Yeah, that was it. I was thinking about the good old days when I was bouncing a rubber ball off the wooden front steps of our bungalow, thinking of myself as Billy Herman, second basemen of the Cubs, starting a double play with Billy Jurges, the error-prone shortstop. The year was 1938, and the Cubs won the National League pennant, only to lose in the World Series as usual to a much inferior American League team. (I doubt if ever again a major league team would have a double-play combination that featured two Billy’s.)
It wasn’t that I was completely deprived of culture. Every two weeks at 2:30 p.m. on a Thursday afternoon, Miss Troyer, the classics specialist for the district, visited our fourth-grade classroom and acquainted us with great music. She brought her Victrola, sometimes toted by a sixth grader. Then after finding an outlet, she plugged it in, talked for 20 minutes about the composer (who never played baseball in his life), and then if the phonograph needle worked, played a symphonic classic for fifteen minutes while we had our heads down on our desks soaking it all in. For the last two months, or was it years, we had been soaking in Dvorak’s New World Symphony. (Come to think of it, Dvorak might have been less error-prone as a shortstop than Billy Jurges.)
We never could afford a phonograph at home even after my mother won an honorable mention prize of five classic recordings in a Chicago Tribune Krazy Krossword Puzzle Kontest. (She gave the recordings away to some family that owned a phonograph and who needed culture more than we did. )
Meanwhile, I was given piano lessons. If I walked a mile and a half each week to the Elmhurst College Conservatory with neighbor Ruthie Hanselman, we could get the lessons from a piano major at half-price. I really didn’t mind walking with Ruthie as long as nobody saw me walking with a girl. About half of the hike was through a large overgrown field of tall weeds. Our student-teacher, Ethel Koons, had a high raspy voice that she tuned by scraping her fingernails on a chalkboard. Even when she approved your playing as “acceptable,” you were guaranteed a “But….” Ruthie turned out to be a better pianist than I was. After two years of competition with her I started playing the baritone horn, appreciating the marches of John Philip Sousa more than the classics of Chopin or Schubert.
As far as art appreciation was concerned, my lineage came through Elmer, my dad; Twila Bell, my seventh grade art teacher; and John, my brother. My father had spent eight months checking out homesteading possibilities in Colorado in 1918 and 1919. He returned, disappointed with farming prospects but in love with the mountains and evergreens. After that, on Sunday afternoons, for the rest of his life, he sketched pine trees and mountains on various paper tablets before taking his Sunday afternoon nap.
I never impressed Miss Bell, who remembered my older brother John from three years earlier. John wasn’t a great artist, but he could draw straight lines, could make recognizable maps, and was very neat when he left the art room. I was none of the three, facts of which she reminded my mother at parent-teacher conferences. John, by the way, was not only an excellent cartographer, but later made his living as a draftsman for the telephone company.

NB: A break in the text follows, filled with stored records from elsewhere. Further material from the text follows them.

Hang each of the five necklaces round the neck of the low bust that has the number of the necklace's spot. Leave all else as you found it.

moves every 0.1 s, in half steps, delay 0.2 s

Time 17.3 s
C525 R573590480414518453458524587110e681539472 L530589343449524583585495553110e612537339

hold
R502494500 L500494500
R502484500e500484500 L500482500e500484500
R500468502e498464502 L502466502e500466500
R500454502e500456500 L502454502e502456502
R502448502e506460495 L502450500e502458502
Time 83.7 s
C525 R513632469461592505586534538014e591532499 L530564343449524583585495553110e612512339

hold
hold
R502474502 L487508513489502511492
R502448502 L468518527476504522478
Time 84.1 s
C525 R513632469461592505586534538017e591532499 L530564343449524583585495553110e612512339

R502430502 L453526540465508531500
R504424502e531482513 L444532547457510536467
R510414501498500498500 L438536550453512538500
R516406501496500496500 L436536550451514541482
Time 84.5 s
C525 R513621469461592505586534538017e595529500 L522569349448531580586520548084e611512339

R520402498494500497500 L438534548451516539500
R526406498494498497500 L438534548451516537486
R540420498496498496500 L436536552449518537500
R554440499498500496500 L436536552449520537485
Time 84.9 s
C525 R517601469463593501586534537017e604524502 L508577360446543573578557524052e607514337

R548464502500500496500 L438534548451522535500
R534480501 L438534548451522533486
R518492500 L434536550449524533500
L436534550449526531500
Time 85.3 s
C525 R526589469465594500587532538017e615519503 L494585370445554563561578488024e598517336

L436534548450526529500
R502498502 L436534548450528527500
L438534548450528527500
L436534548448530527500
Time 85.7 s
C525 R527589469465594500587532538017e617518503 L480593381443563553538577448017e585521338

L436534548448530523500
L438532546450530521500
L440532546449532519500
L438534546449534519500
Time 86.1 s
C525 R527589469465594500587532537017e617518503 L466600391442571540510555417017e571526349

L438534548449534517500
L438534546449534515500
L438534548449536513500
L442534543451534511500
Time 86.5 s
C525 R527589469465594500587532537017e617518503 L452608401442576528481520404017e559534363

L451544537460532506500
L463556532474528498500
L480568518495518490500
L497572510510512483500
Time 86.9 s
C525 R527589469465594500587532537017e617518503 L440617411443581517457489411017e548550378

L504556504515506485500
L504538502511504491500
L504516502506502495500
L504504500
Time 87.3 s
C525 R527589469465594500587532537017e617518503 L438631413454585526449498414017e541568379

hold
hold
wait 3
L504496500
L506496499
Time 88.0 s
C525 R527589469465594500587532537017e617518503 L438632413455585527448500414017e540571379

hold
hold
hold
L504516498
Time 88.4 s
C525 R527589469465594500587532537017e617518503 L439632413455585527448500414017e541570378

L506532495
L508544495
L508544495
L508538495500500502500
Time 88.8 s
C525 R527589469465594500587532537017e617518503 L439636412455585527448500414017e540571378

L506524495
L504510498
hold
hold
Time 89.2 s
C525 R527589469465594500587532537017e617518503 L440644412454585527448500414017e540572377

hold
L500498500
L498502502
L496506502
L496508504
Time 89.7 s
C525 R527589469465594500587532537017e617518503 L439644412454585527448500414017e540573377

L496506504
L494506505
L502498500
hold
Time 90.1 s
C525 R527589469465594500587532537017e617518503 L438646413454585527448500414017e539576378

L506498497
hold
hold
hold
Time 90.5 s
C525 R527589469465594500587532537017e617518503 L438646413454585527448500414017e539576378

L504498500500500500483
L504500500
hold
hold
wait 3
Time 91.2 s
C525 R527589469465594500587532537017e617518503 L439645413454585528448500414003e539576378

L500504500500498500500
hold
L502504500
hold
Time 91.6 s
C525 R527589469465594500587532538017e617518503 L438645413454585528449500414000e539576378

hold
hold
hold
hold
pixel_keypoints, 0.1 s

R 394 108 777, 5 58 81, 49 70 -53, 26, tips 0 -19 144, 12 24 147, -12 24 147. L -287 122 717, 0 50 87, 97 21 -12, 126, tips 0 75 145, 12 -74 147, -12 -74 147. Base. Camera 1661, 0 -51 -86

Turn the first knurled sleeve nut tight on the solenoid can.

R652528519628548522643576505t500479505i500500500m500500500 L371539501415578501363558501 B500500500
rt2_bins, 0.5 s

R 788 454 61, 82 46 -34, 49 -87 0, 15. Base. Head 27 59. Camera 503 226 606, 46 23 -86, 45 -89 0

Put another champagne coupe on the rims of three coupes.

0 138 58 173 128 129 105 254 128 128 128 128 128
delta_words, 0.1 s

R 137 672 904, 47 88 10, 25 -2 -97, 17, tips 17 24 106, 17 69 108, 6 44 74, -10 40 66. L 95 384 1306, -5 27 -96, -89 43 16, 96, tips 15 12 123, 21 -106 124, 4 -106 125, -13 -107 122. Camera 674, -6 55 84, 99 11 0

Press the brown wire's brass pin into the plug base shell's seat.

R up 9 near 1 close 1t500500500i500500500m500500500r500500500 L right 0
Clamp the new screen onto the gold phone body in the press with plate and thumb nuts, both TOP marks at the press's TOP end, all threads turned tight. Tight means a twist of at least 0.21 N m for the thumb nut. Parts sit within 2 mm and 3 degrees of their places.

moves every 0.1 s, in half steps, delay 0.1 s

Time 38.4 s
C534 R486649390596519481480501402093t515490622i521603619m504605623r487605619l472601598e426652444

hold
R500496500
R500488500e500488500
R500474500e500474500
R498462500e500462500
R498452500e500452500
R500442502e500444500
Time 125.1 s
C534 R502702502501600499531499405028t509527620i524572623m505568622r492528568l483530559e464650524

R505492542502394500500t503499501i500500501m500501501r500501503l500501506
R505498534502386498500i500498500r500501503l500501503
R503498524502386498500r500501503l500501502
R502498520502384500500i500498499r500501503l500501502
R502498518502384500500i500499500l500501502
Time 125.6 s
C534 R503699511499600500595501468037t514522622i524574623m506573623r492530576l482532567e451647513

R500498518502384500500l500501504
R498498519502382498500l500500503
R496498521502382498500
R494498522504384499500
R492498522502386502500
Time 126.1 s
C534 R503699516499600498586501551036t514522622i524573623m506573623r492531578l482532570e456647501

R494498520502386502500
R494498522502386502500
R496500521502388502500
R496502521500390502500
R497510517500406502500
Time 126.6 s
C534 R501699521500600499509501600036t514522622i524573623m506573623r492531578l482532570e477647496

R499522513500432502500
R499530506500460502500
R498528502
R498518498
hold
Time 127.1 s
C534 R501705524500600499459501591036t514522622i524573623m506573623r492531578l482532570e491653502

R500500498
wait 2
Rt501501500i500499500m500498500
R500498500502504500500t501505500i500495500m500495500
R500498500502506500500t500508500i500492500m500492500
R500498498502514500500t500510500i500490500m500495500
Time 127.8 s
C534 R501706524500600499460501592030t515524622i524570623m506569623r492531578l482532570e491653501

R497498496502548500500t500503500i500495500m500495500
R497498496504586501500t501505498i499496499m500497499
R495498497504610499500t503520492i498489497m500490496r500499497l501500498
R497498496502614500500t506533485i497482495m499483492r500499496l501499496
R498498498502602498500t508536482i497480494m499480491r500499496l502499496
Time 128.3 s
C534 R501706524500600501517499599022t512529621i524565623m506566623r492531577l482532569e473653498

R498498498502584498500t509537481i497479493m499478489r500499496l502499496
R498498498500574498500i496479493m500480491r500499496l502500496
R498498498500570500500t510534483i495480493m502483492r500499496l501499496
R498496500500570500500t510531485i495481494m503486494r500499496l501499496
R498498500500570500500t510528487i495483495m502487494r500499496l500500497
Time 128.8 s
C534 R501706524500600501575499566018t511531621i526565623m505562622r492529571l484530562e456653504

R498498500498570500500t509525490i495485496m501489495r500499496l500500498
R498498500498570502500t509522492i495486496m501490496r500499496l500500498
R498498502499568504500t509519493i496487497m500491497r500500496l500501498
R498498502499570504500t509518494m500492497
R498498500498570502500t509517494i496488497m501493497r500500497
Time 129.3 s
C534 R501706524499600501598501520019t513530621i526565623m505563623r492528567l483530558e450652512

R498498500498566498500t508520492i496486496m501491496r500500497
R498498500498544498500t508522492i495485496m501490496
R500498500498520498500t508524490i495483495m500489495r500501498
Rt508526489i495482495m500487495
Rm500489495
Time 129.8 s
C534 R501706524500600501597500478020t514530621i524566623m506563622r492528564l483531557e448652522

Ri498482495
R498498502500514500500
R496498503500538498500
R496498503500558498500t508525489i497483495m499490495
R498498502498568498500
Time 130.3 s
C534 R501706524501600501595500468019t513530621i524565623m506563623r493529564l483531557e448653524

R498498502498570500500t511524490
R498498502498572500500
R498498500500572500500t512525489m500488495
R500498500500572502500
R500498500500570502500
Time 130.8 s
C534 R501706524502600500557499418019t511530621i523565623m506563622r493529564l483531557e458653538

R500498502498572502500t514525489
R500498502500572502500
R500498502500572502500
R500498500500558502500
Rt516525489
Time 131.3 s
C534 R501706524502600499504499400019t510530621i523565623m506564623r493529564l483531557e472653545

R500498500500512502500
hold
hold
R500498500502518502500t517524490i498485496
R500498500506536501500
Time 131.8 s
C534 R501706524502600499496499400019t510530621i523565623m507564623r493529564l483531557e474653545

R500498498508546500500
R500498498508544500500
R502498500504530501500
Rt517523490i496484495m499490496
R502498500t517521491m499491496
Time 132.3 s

Later in life I tried to recover, at least in the area of classical literature, but it’s like in the first inning, when with two outs the bases are loaded and an easy ground ball goes through the legs of Billy Jurges, and, much too late, he runs back, picks it up and throws it over the head of first baseman Phil Cavaretta; all three runners score, the batter ends up on second, and the Cubs, despite a ninth-inning rally propelled by Billy Herman, lose 3 to 2.
Sometimes it may be too late to recover, so Michelangelo and Rachmaninoff need not worry.